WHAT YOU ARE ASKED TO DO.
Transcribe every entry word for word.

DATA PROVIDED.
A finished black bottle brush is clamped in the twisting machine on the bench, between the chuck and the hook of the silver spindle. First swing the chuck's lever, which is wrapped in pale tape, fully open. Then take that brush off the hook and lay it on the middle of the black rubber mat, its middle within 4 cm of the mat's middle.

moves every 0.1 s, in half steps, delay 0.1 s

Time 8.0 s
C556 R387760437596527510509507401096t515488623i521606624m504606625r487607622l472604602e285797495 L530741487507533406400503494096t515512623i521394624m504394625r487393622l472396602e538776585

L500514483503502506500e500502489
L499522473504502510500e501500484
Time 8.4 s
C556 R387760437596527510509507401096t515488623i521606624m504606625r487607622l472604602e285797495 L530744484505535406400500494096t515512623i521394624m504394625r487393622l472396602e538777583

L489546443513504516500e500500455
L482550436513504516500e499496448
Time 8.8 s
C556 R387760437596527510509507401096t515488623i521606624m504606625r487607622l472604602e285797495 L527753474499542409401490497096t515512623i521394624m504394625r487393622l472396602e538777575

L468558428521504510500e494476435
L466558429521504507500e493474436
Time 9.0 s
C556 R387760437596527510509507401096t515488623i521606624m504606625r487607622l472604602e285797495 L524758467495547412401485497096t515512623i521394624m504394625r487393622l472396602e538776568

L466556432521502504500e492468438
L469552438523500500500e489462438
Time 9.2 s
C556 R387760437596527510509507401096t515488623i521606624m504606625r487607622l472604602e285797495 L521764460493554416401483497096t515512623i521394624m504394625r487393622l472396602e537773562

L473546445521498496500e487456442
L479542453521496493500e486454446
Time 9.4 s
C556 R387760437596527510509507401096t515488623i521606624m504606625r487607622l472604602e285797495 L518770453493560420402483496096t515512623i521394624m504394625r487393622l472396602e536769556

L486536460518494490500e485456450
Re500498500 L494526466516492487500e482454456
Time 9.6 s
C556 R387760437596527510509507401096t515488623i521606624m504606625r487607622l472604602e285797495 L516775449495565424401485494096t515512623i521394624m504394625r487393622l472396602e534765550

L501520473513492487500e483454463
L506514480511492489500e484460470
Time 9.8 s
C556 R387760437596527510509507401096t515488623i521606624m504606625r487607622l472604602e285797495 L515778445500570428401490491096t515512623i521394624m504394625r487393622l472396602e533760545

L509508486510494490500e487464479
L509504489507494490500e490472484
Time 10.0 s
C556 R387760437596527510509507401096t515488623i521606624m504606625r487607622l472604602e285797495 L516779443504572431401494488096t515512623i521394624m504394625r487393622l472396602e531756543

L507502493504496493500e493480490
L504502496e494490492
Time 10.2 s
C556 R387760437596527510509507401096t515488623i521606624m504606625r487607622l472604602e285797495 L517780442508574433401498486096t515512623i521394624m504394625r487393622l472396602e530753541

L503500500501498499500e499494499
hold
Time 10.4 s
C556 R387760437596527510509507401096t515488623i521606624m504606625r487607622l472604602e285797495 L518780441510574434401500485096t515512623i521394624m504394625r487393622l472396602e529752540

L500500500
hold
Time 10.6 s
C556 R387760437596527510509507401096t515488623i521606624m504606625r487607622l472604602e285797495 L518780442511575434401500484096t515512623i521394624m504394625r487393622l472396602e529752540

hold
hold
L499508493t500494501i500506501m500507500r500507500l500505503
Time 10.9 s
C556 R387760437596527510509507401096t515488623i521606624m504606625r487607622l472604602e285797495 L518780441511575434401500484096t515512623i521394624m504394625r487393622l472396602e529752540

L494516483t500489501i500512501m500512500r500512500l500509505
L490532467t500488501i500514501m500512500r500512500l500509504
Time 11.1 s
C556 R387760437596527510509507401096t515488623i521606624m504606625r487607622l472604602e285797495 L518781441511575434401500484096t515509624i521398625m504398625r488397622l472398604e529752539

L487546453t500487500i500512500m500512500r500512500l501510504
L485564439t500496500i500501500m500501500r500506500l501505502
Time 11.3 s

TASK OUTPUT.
A finished black bottle brush is clamped in the twisting machine on the bench, between the chuck and the hook of the silver spindle. First swing the chuck's lever, which is wrapped in pale tape, fully open. Then take that brush off the hook and lay it on the middle of the black rubber mat, its middle within 4 cm of the mat's middle.

moves every 0.1 s, in half steps, delay 0.1 s

Time 8.0 s
C556 R387760437596527510509507401096t515488623i521606624m504606625r487607622l472604602e285797495 L530741487507533406400503494096t515512623i521394624m504394625r487393622l472396602e538776585

L500514483503502506500e500502489
L499522473504502510500e501500484
Time 8.4 s
C556 R387760437596527510509507401096t515488623i521606624m504606625r487607622l472604602e285797495 L530744484505535406400500494096t515512623i521394624m504394625r487393622l472396602e538777583

L489546443513504516500e500500455
L482550436513504516500e499496448
Time 8.8 s
C556 R387760437596527510509507401096t515488623i521606624m504606625r487607622l472604602e285797495 L527753474499542409401490497096t515512623i521394624m504394625r487393622l472396602e538777575

L468558428521504510500e494476435
L466558429521504507500e493474436
Time 9.0 s
C556 R387760437596527510509507401096t515488623i521606624m504606625r487607622l472604602e285797495 L524758467495547412401485497096t515512623i521394624m504394625r487393622l472396602e538776568

L466556432521502504500e492468438
L469552438523500500500e489462438
Time 9.2 s
C556 R387760437596527510509507401096t515488623i521606624m504606625r487607622l472604602e285797495 L521764460493554416401483497096t515512623i521394624m504394625r487393622l472396602e537773562

L473546445521498496500e487456442
L479542453521496493500e486454446
Time 9.4 s
C556 R387760437596527510509507401096t515488623i521606624m504606625r487607622l472604602e285797495 L518770453493560420402483496096t515512623i521394624m504394625r487393622l472396602e536769556

L486536460518494490500e485456450
Re500498500 L494526466516492487500e482454456
Time 9.6 s
C556 R387760437596527510509507401096t515488623i521606624m504606625r487607622l472604602e285797495 L516775449495565424401485494096t515512623i521394624m504394625r487393622l472396602e534765550

L501520473513492487500e483454463
L506514480511492489500e484460470
Time 9.8 s
C556 R387760437596527510509507401096t515488623i521606624m504606625r487607622l472604602e285797495 L515778445500570428401490491096t515512623i521394624m504394625r487393622l472396602e533760545

L509508486510494490500e487464479
L509504489507494490500e490472484
Time 10.0 s
C556 R387760437596527510509507401096t515488623i521606624m504606625r487607622l472604602e285797495 L516779443504572431401494488096t515512623i521394624m504394625r487393622l472396602e531756543

L507502493504496493500e493480490
L504502496e494490492
Time 10.2 s
C556 R387760437596527510509507401096t515488623i521606624m504606625r487607622l472604602e285797495 L517780442508574433401498486096t515512623i521394624m504394625r487393622l472396602e530753541

L503500500501498499500e499494499
hold
Time 10.4 s
C556 R387760437596527510509507401096t515488623i521606624m504606625r487607622l472604602e285797495 L518780441510574434401500485096t515512623i521394624m504394625r487393622l472396602e529752540

L500500500
hold
Time 10.6 s
C556 R387760437596527510509507401096t515488623i521606624m504606625r487607622l472604602e285797495 L518780442511575434401500484096t515512623i521394624m504394625r487393622l472396602e529752540

hold
hold
L499508493t500494501i500506501m500507500r500507500l500505503
Time 10.9 s
C556 R387760437596527510509507401096t515488623i521606624m504606625r487607622l472604602e285797495 L518780441511575434401500484096t515512623i521394624m504394625r487393622l472396602e529752540

L494516483t500489501i500512501m500512500r500512500l500509505
L490532467t500488501i500514501m500512500r500512500l500509504
Time 11.1 s
C556 R387760437596527510509507401096t515488623i521606624m504606625r487607622l472604602e285797495 L518781441511575434401500484096t515509624i521398625m504398625r488397622l472398604e529752539

L487546453t500487500i500512500m500512500r500512500l501510504
L485564439t500496500i500501500m500501500r500506500l501505502
Time 11.3 s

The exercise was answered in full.